Can I use LazyApply without keeping my computer on?

No. It runs as a Chrome extension in your active browser. If your computer sleeps, your screen locks, or you close the tab, the run stops.

What happens when LazyApply hits a role without Easy Apply?

It skips it. Roles that redirect to an external company careers page are not submitted. They may be logged as 'applied' on some dashboards even though they were not, which is a common complaint.

Is the LazyApply lifetime plan worth it?

Only if the tool stays functional. Past LinkedIn changes have broken the extension temporarily. If you are actively searching for more than a month, the lifetime plan is cheaper than renewing monthly, but it carries the risk of the tool breaking mid-search.

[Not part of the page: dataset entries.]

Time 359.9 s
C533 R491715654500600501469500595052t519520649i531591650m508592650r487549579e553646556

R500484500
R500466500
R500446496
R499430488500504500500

What is the best alternative to LazyApply if I want real ATS submissions?

Look for tools that source listings directly from company ATS platforms rather than scraping job boards, and that submit back to those ATS systems. Most tools in this category still operate at the job board level, so check that claim carefully before paying.

Does LazyApply customize applications or just blast the same resume everywhere?

It uses a single stored resume and profile. There is no per-application customization. You can set a cover letter template, but it sends the same one to every application.